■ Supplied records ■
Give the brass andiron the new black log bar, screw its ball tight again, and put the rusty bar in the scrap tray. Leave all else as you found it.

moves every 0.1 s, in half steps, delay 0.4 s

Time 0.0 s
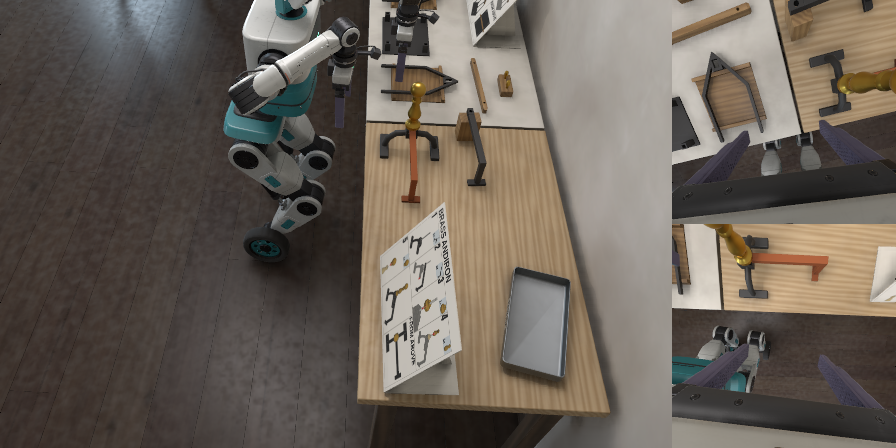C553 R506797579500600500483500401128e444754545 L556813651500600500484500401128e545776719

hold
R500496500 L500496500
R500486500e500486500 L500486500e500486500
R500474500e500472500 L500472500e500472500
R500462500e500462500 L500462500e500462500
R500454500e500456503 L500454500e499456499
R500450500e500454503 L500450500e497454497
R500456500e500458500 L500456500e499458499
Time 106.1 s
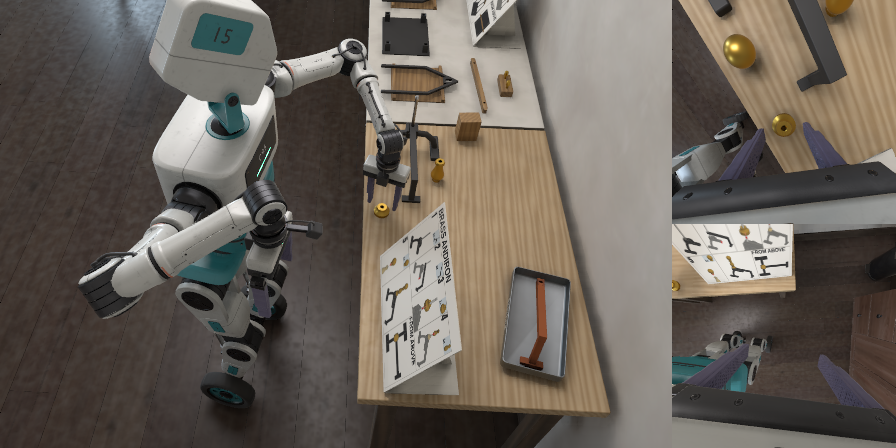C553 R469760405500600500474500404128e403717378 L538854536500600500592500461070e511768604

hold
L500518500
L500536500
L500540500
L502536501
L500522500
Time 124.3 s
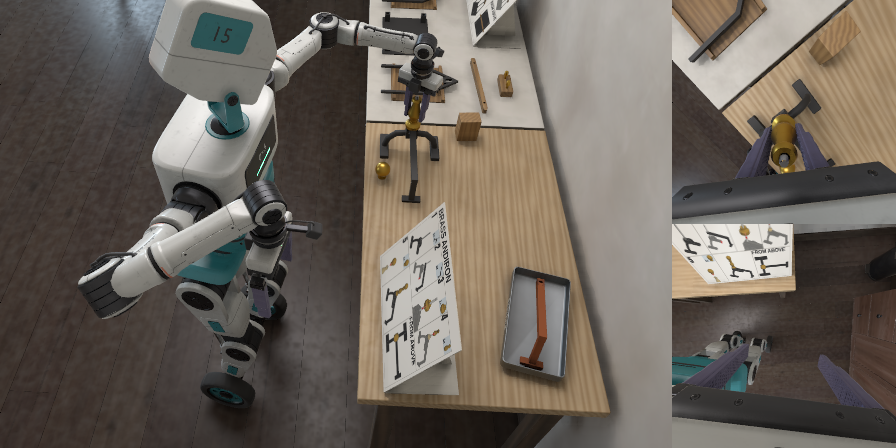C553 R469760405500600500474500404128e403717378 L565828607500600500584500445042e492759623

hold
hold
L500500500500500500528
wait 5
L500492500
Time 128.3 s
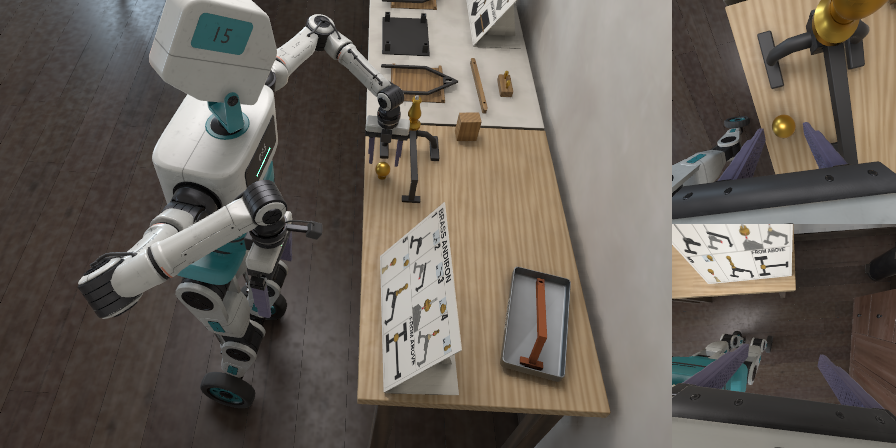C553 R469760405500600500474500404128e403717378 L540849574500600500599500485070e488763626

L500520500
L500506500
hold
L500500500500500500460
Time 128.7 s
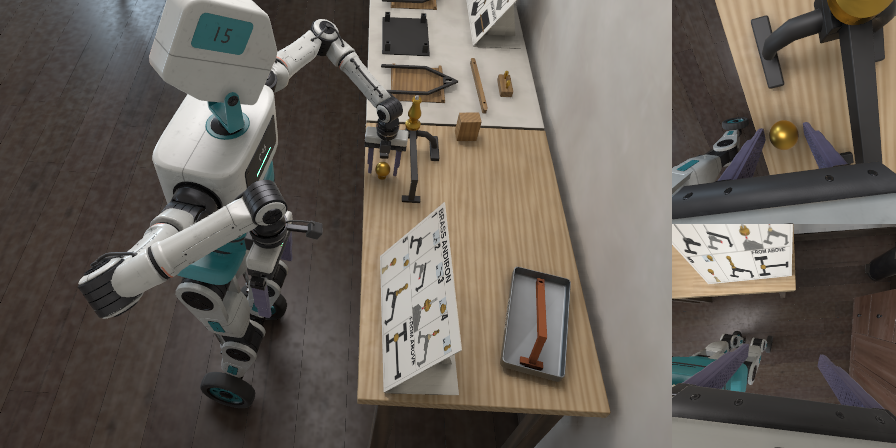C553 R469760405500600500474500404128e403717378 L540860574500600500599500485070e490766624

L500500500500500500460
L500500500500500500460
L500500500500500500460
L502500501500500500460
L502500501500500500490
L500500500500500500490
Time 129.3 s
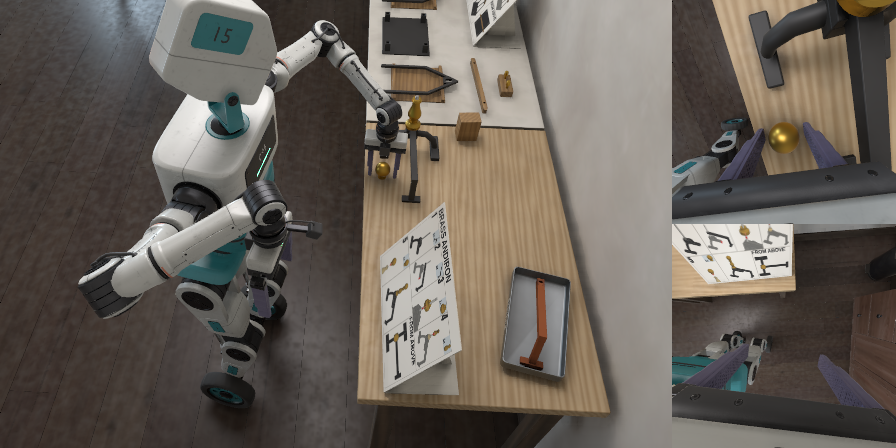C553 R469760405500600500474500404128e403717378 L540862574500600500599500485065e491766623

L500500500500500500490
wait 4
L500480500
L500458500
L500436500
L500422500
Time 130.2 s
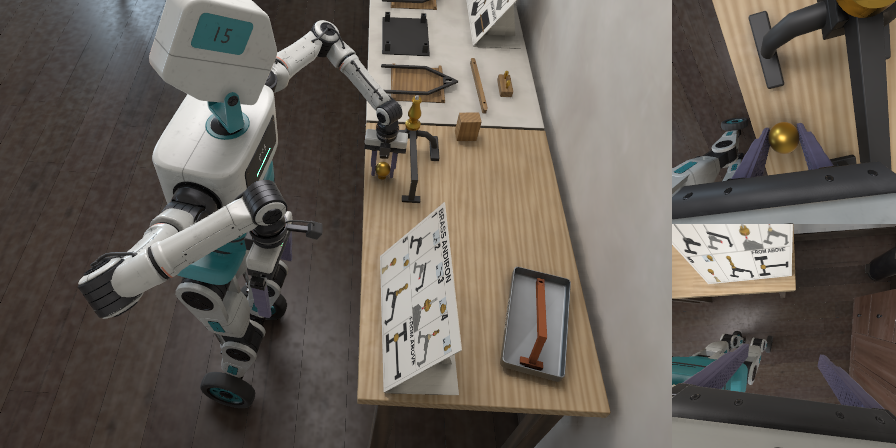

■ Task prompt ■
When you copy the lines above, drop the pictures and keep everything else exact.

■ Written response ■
Give the brass andiron the new black log bar, screw its ball tight again, and put the rusty bar in the scrap tray. Leave all else as you found it.

moves every 0.1 s, in half steps, delay 0.4 s

Time 0.0 s
C553 R506797579500600500483500401128e444754545 L556813651500600500484500401128e545776719

hold
R500496500 L500496500
R500486500e500486500 L500486500e500486500
R500474500e500472500 L500472500e500472500
R500462500e500462500 L500462500e500462500
R500454500e500456503 L500454500e499456499
R500450500e500454503 L500450500e497454497
R500456500e500458500 L500456500e499458499
Time 106.1 s
C553 R469760405500600500474500404128e403717378 L538854536500600500592500461070e511768604

hold
L500518500
L500536500
L500540500
L502536501
L500522500
Time 124.3 s
C553 R469760405500600500474500404128e403717378 L565828607500600500584500445042e492759623

hold
hold
L500500500500500500528
wait 5
L500492500
Time 128.3 s
C553 R469760405500600500474500404128e403717378 L540849574500600500599500485070e488763626

L500520500
L500506500
hold
L500500500500500500460
Time 128.7 s
C553 R469760405500600500474500404128e403717378 L540860574500600500599500485070e490766624

L500500500500500500460
L500500500500500500460
L500500500500500500460
L502500501500500500460
L502500501500500500490
L500500500500500500490
Time 129.3 s
C553 R469760405500600500474500404128e403717378 L540862574500600500599500485065e491766623

L500500500500500500490
wait 4
L500480500
L500458500
L500436500
L500422500
Time 130.2 s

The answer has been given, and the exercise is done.